NCC Health Check: cluster_services_status
NCC Health Check: cluster_services_status
NCC Health Check: cluster_services_status
Description
The NCC health check cluster_services_status verifies if the Controller VM (CVM) services have restarted recently across the cluster.
Click here to display checked services
Prior to NCC-3.10.1
This check executes every 4 hours and looks for FATAL logs generated in the last 24 hours.
Although this NCC check performs checks on the current service status and the previous crashes, this check results in a FAIL status only if one or more services have crashed multiple times and generated a FATAL log within the last 24 hours (5 times on a single Controller VM or 10 times across the cluster).
Post to NCC-3.10.1
This check executes every 10 minutes and looks for FATAL logs generated in the last 24 hours.
The check fails in the following two cases:
- A service FATALs 10 times across the cluster, in one day for clusters having more than 10 nodes (OR) Number of FATALs, in one day, are greater than or equal to the number of nodes in the cluster, for clusters having up to 10 nodes.
- A service FATALs 5 times in a single CVM, in one day.
A single node in the cluster reports a FAIL status of the cluster_services_status check on behalf of all other CVMs in the cluster. When investigating for FATAL logs, ensure that you look at all CVMs, using the list of affected services from the FAIL status message as a guide.
If maintenance activities have recently been performed on the cluster, a FAIL status of this check indicates that the services are unstable, which might potentially affect the cluster performance or serviceability.
From NCC version 3.5.1, this check is applicable to Prism Central VMs in a scaleout PC cluster.
Running the NCC Check
Run this check as part of the complete NCC Health Checks.
nutanix@cvm$ ncc health_checks run_all
Or you can run this check individually.
nutanix@cvm$ ncc health_checks system_checks cluster_services_status
You can also run the checks from the Prism web console Health page: select Actions > Run Checks. Select All checks and click Run.
This check is scheduled to run every 10 minutes, by default.
This check will generate an alert after 1 failure.
Sample output
For Status: PASS
Running /health_checks/system_checks/cluster_services_status on all nodes [ PASS ]
------------------------------------------------------------------------+
+---------------+
| State | Count |
+---------------+
| Pass | 1 |
| Total | 1 |
+---------------+
Plugin output written to /home/nutanix/data/logs/ncc-output-latest.log
For Status: FAIL
Detailed information for cluster_services_status:
Node x.x.x.x:
FAIL: Components core dumped in last 24 hours: ['cerebro', 'curator']

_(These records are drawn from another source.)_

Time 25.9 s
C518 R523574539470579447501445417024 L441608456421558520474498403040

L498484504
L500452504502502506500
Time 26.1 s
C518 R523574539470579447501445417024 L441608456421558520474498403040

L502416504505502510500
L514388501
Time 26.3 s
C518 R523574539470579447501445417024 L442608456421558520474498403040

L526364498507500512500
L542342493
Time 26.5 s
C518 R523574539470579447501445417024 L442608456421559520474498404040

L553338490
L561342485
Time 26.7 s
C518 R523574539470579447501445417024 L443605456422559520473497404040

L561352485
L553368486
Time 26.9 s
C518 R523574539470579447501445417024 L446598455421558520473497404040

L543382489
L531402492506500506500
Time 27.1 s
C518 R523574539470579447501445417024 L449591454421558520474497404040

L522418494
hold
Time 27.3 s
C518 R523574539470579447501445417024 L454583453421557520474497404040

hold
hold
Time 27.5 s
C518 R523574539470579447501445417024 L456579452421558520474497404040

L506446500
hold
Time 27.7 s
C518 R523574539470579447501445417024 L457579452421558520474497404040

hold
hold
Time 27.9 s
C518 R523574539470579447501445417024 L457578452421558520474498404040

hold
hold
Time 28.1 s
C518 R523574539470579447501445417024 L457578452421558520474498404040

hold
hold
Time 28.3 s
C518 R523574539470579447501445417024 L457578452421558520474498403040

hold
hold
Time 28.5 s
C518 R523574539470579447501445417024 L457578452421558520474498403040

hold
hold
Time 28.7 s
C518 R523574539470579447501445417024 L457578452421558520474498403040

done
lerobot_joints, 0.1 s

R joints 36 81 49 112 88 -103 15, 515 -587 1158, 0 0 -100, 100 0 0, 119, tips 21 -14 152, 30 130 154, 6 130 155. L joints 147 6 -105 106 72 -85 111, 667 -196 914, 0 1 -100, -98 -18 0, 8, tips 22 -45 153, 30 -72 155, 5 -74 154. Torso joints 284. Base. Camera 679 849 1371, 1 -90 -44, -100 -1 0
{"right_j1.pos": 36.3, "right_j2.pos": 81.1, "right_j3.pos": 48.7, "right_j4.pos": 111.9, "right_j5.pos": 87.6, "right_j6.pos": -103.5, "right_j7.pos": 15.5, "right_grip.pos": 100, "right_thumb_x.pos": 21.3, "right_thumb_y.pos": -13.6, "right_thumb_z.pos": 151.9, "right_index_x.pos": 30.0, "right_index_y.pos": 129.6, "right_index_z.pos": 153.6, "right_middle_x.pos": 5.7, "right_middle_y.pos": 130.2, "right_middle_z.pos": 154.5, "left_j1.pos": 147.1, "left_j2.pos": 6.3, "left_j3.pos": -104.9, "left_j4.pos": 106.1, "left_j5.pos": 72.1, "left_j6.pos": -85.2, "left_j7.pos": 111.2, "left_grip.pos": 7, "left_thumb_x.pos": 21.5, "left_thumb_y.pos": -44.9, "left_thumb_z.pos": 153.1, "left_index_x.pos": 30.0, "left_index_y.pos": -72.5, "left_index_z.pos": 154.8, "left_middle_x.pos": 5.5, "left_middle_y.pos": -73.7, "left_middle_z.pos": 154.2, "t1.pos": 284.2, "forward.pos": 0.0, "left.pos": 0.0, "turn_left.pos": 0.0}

Refer to KB 3378 (http://portal.nutanix.com/kb/3378) for details on cluster_services_status or Recheck with: ncc health_checks system_checks cluster_services_status
Output messaging
Check ID | 3034 |
Description | Check if services have restarted recently across the cluster. |
Causes of failure | This alert indicates that one or more services in the cluster were restarted. |
Resolutions | If this alert occurs once or infrequently, no action is necessary. If it is frequent, contact Nutanix support. |
Impact | Cluster performance may be significantly degraded. In the case of multiple services with the same condition, the cluster may become unable to service I/O requests. |
Alert ID | A3034 |
Alert Smart Title | Cluster Service Restarting Frequently |
Alert Title | Cluster Service services Restarting Frequently |
Alert Message | There have been multiple service restarts of services across all Controller VM(s). Latest crash of these services have occurred at timestamps respectively. |
Solution
If the cluster_services_status check returns a FAIL status, do the following:
- Check the list of core dumps generated on all the Controller VMs.:
nutanix@cvm$ allssh 'ls -ltr /home/nutanix/data/cores'
- Run logbay from any Controller VM to collect the log files of the last 24 hours. (For more information on logbay, see Nutanix KB 6691.)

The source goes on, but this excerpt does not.